On the chinese document clustering based on dynamical term clustering

  • Authors:
  • Chih-Ming Tseng;Kun-Hsiu Tsai;Chiun-Chieh Hsu;His-Cheng Chang

  • Affiliations:
  • Department of Information Management, National Taiwan University of Science and Technology;Department of Information Management, National Taiwan University of Science and Technology;Department of Information Management, National Taiwan University of Science and Technology;Department of Information Management, National Taiwan University of Science and Technology

  • Venue:
  • AIRS'05 Proceedings of the Second Asia conference on Asia Information Retrieval Technology
  • Year:
  • 2005

Quantified Score

Hi-index 0.00

Visualization

Abstract

With the rapid development of global networking through the network, more and more information is accessible on-line. It makes the document clustering technique more dispensable. With the clustering process we can efficiently browse the large information. In this paper, we focus on Chinese document clustering process, which uses data mining technique and neural network model. There are two main phases: preprocessing phase and clustering phase.
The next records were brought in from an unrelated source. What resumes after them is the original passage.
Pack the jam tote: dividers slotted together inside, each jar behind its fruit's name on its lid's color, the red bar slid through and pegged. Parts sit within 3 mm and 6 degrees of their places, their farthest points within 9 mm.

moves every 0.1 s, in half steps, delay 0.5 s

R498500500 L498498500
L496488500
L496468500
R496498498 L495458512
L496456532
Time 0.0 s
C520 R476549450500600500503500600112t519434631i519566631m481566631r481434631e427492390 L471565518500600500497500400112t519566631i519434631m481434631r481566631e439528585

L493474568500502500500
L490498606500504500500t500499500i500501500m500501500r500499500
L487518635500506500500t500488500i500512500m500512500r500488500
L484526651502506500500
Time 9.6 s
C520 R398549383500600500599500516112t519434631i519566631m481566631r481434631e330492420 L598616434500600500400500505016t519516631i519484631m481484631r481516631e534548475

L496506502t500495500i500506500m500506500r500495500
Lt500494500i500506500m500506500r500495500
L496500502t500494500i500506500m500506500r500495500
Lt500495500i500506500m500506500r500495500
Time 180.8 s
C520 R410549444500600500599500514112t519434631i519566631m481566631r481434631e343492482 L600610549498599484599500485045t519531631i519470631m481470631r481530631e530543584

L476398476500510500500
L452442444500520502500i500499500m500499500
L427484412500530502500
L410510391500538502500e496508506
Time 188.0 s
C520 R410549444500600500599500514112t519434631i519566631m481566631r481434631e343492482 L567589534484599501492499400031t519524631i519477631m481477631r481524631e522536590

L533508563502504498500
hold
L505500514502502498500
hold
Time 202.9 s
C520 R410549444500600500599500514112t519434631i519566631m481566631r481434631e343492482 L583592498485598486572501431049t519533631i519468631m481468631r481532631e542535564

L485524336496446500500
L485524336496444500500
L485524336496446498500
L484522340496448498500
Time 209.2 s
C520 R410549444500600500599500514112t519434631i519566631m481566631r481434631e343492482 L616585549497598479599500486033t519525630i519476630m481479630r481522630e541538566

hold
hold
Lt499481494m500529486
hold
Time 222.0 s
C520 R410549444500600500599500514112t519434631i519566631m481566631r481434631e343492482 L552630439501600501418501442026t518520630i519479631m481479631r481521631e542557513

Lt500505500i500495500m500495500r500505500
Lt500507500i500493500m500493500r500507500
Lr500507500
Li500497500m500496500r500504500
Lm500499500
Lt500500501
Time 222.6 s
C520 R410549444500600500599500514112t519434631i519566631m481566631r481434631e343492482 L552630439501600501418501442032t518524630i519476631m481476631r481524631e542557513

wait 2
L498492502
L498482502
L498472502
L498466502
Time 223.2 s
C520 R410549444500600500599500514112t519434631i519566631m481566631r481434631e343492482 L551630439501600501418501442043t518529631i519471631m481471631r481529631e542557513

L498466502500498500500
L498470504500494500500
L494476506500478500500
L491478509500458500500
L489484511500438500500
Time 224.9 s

In the preprocessing phase, we propose another Chinese sentence segmentation method, which based on data mining technique of using a hash-based method. In the clustering phase, we adopt the dynamical SOM model with a view to dynamically clustering data. Furthermore, we use term vectors clustering process instead of document vectors clustering process. Our experiments demonstrate that the term clustering results in better precision rate, and the term clustering will be more efficiently when the amount of documents grows gradually.